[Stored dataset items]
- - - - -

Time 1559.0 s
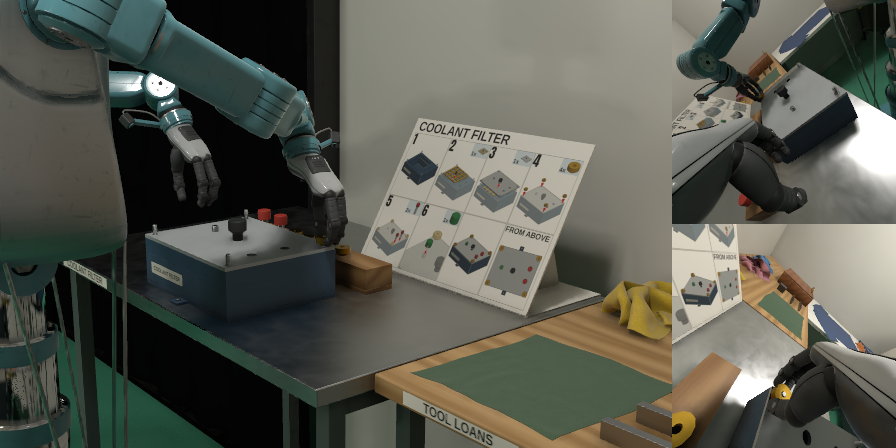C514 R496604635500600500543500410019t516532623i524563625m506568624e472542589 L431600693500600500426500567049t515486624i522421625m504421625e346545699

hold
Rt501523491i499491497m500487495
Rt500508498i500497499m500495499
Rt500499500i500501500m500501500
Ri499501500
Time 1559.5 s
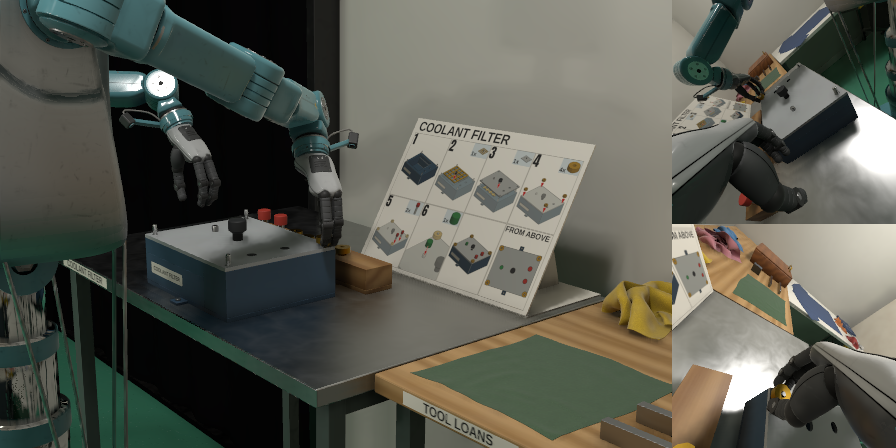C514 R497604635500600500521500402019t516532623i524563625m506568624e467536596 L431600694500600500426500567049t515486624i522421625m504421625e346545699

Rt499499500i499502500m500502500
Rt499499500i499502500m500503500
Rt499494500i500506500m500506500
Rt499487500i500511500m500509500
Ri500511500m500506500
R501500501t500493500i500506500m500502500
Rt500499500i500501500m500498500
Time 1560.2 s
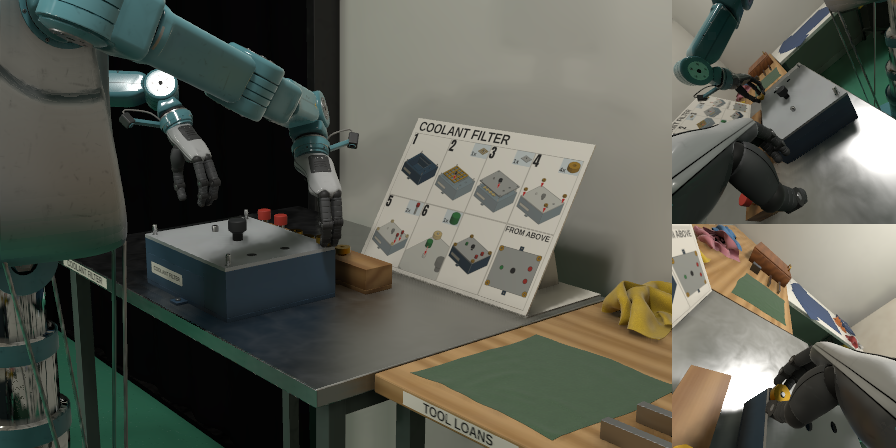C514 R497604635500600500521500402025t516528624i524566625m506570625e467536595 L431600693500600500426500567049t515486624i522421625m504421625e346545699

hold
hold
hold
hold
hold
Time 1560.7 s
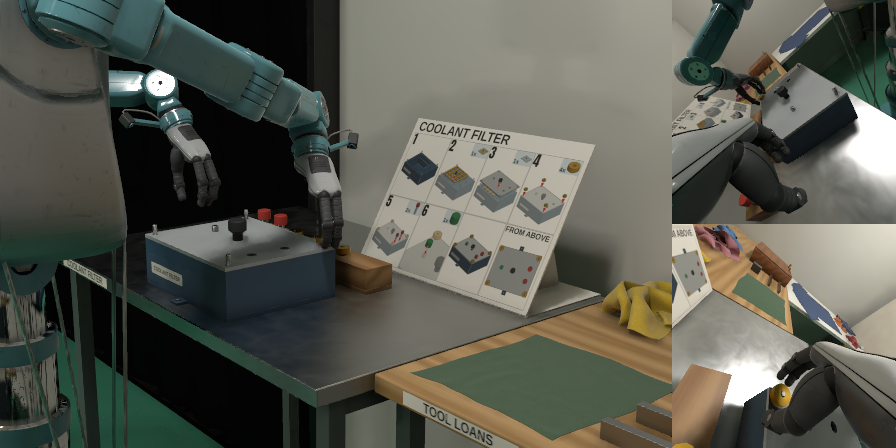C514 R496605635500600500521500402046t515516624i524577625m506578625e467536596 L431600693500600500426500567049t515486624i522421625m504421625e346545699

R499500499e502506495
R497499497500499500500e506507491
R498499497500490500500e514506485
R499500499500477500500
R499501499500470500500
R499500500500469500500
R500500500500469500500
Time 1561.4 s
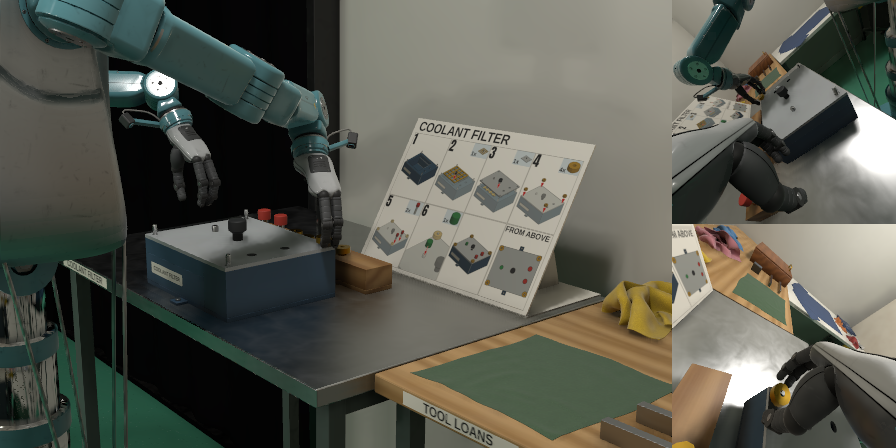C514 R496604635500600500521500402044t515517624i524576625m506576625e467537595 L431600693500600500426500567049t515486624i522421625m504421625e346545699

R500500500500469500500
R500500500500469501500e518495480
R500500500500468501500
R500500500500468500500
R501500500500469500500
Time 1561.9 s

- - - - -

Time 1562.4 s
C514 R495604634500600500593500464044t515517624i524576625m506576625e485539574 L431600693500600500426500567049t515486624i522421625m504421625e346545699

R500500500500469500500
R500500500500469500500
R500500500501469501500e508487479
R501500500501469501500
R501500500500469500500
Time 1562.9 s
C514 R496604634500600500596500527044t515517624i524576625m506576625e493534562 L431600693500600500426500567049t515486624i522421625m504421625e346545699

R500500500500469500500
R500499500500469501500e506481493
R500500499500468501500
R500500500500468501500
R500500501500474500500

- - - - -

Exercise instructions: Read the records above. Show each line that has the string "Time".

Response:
Time 1559.0 s
Time 1559.5 s
Time 1560.2 s
Time 1560.7 s
Time 1561.4 s
Time 1561.9 s
Time 1562.4 s
Time 1562.9 s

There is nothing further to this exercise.